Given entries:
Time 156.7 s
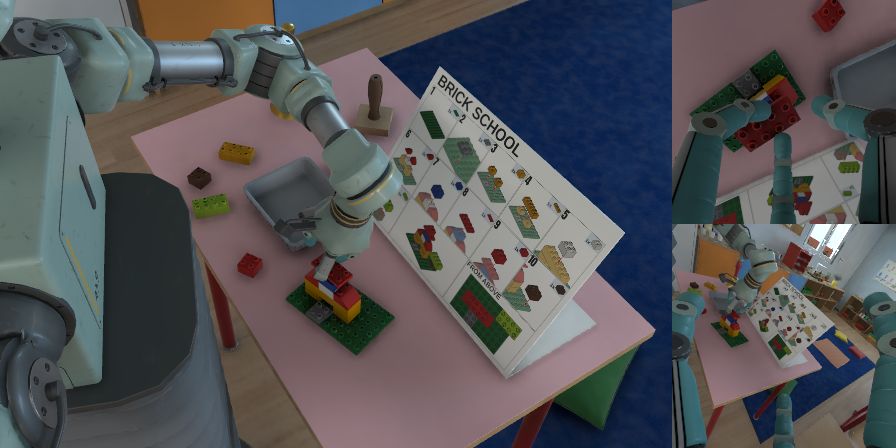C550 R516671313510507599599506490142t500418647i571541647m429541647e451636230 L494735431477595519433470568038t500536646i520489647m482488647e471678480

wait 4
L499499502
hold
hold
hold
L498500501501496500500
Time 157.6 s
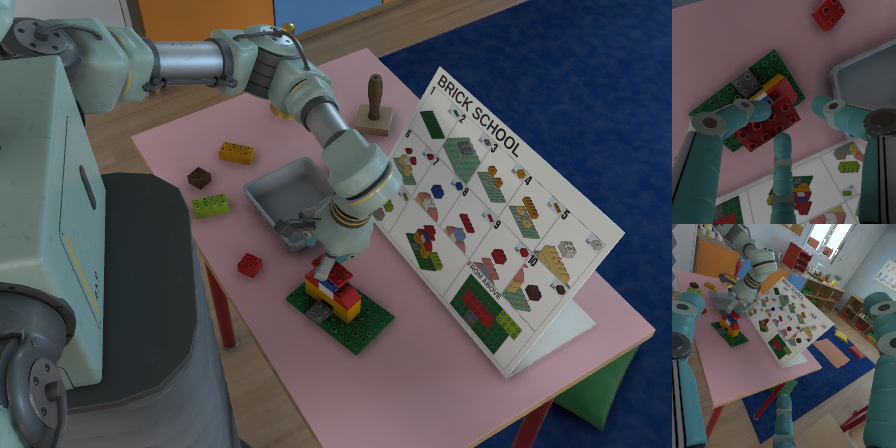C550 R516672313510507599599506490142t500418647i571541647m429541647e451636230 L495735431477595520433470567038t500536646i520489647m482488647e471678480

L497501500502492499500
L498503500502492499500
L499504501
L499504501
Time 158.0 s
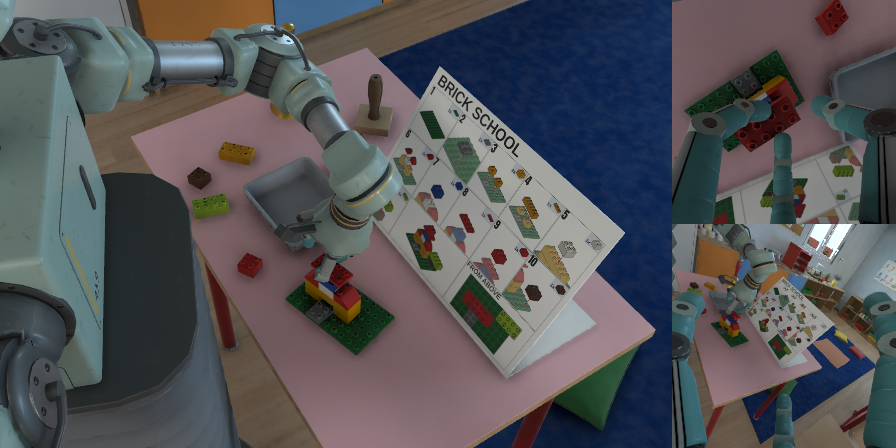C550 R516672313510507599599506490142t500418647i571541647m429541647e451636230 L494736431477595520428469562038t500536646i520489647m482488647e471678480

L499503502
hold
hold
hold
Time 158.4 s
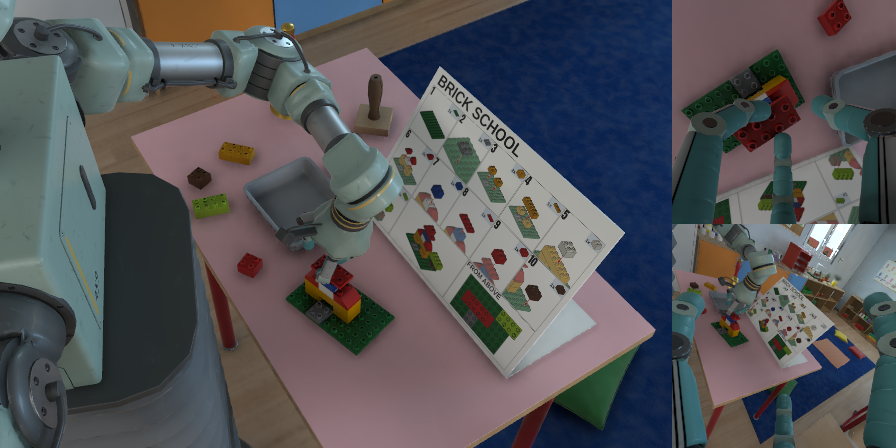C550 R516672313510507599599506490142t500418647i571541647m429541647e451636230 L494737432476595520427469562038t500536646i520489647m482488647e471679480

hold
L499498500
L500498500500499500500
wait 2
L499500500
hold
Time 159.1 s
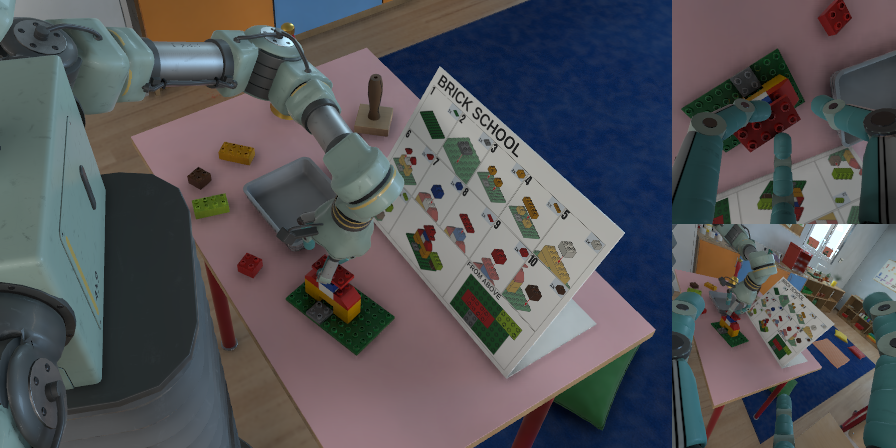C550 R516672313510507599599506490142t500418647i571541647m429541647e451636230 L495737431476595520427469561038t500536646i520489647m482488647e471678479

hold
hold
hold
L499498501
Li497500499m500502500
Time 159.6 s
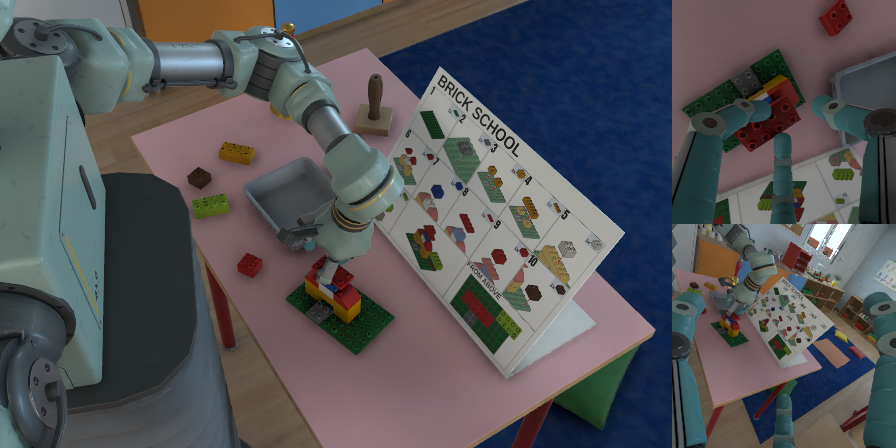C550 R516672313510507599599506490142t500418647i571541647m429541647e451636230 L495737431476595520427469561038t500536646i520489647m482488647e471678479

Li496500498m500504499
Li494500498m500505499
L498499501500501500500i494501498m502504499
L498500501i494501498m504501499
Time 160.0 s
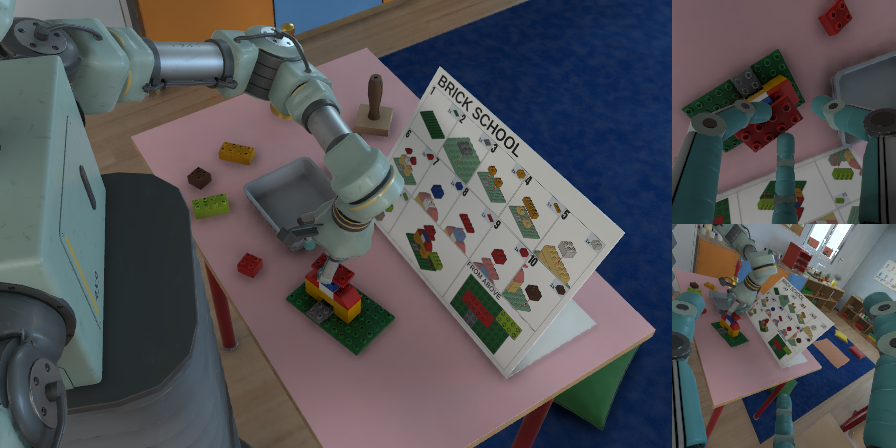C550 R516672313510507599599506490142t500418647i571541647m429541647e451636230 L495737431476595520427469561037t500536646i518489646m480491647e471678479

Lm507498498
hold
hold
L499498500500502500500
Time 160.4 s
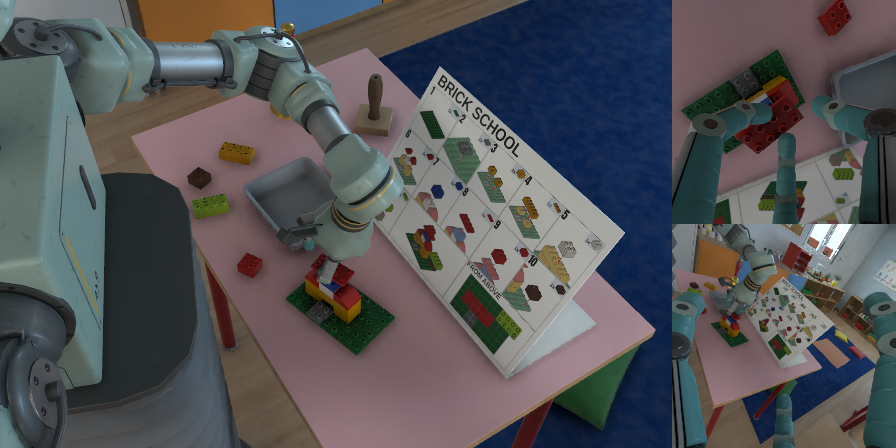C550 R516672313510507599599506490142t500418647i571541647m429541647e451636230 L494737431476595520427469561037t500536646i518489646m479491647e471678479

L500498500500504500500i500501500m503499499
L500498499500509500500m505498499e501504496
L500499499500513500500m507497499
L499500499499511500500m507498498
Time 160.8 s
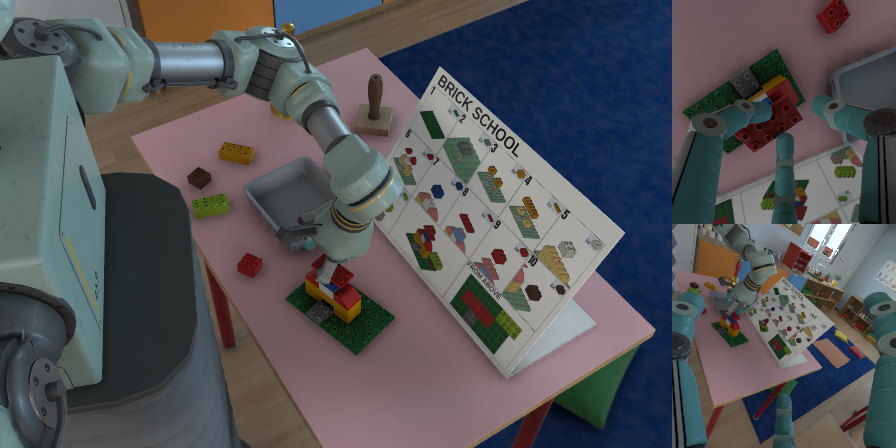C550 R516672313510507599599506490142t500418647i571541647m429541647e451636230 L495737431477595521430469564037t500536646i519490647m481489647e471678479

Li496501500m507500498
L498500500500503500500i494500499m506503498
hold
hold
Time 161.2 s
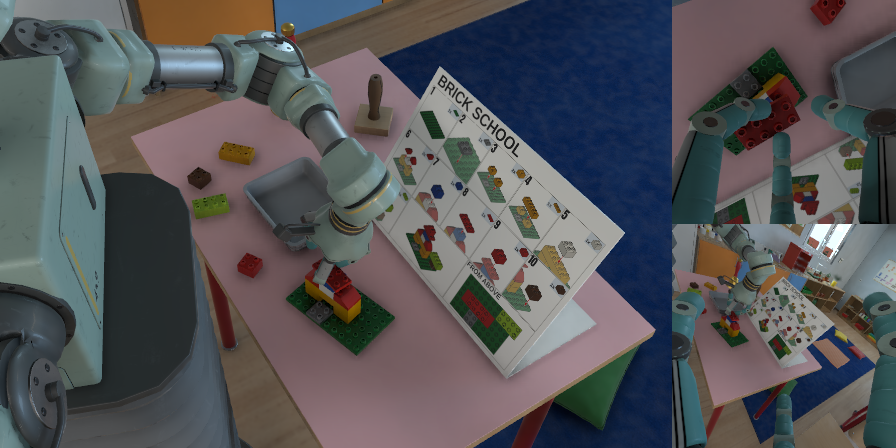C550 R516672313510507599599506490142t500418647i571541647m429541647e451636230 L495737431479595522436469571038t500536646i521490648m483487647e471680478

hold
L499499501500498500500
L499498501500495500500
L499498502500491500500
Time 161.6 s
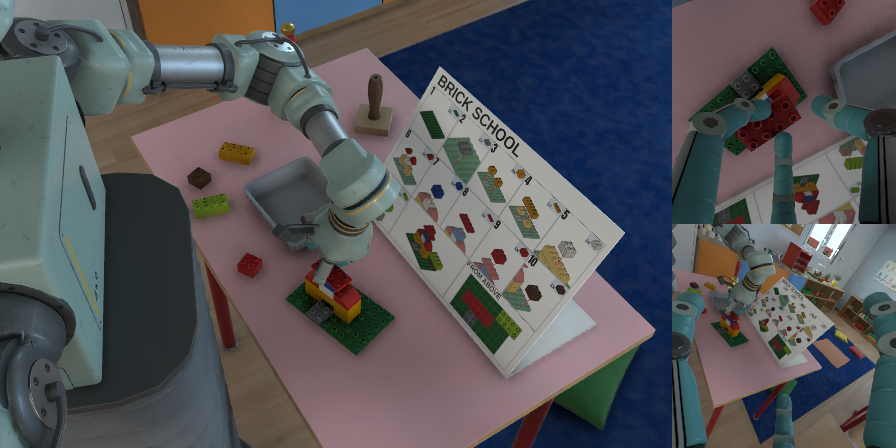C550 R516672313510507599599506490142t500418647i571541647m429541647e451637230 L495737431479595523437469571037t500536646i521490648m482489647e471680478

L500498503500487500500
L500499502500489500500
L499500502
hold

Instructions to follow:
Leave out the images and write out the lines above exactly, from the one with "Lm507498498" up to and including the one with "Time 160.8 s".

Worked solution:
Lm507498498
hold
hold
L499498500500502500500
Time 160.4 s
C550 R516672313510507599599506490142t500418647i571541647m429541647e451636230 L494737431476595520427469561037t500536646i518489646m479491647e471678479

L500498500500504500500i500501500m503499499
L500498499500509500500m505498499e501504496
L500499499500513500500m507497499
L499500499499511500500m507498498
Time 160.8 s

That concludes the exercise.